Texte de l`atelier de Judi Chamberlin. Présenté lors de L`Événement

Transcription

Texte de l`atelier de Judi Chamberlin. Présenté lors de L`Événement
Texte de l'atelier de Judi Chamberlin.
Présenté lors de
L’Événement « survivre et sur vivre » organisé par Folie/Culture
Québec, novembre 1997
Conférence de Judi Chamberlin
(traduit par Caroline Bérubé, Charles Rice, Nicole Leclerc et Vesta Jobidon)

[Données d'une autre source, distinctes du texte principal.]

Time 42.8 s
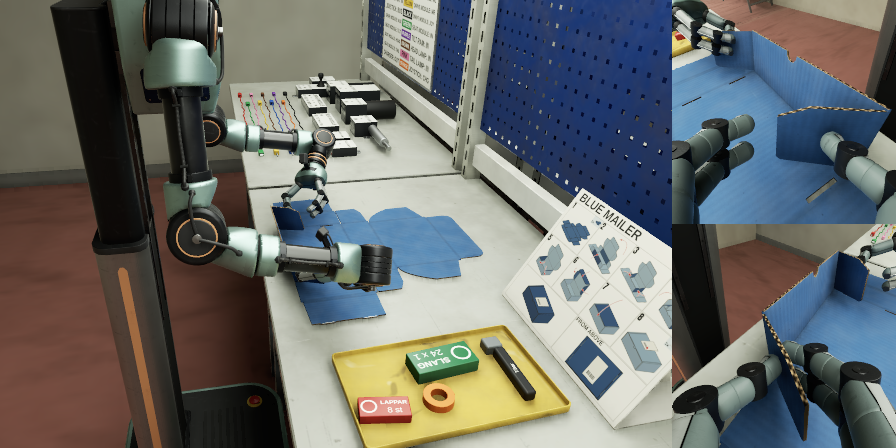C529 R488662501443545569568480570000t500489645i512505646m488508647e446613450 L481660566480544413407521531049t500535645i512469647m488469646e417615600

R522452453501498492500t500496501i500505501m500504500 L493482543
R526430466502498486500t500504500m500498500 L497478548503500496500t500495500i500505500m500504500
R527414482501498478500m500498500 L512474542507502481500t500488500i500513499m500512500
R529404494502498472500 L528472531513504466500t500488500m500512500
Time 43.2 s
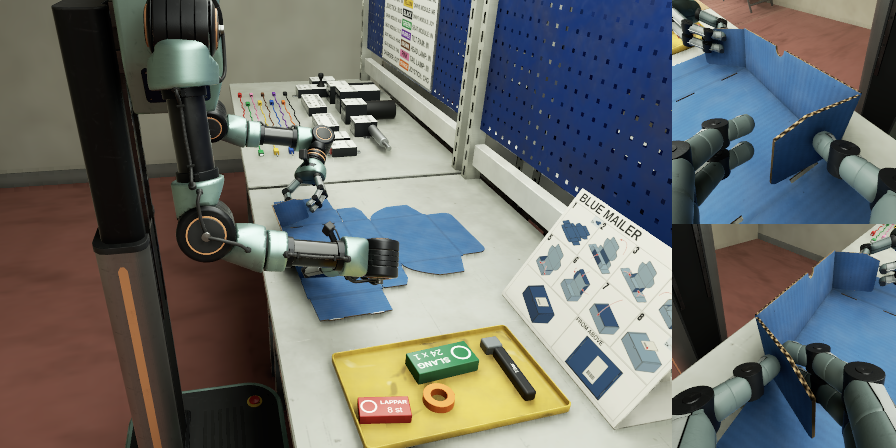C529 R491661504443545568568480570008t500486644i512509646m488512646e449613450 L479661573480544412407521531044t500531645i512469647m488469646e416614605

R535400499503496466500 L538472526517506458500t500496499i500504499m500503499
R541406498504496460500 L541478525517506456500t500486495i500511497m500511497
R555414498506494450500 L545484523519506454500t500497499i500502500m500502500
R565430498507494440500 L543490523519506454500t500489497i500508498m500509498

Instigatrice du mouvement de défense des droits des personnes psychiatrisées aux États-Unis
dans les années soixante-dix, Judi Chamberlin, ex-psychiatrisée, a inspiré plusieurs groupes
communautaires oeuvrant en défense des droits. Elle est l’auteure du livre culte On Our Own :
Patient-Controlled Alternatives to the Mental Health System, publié en 1978.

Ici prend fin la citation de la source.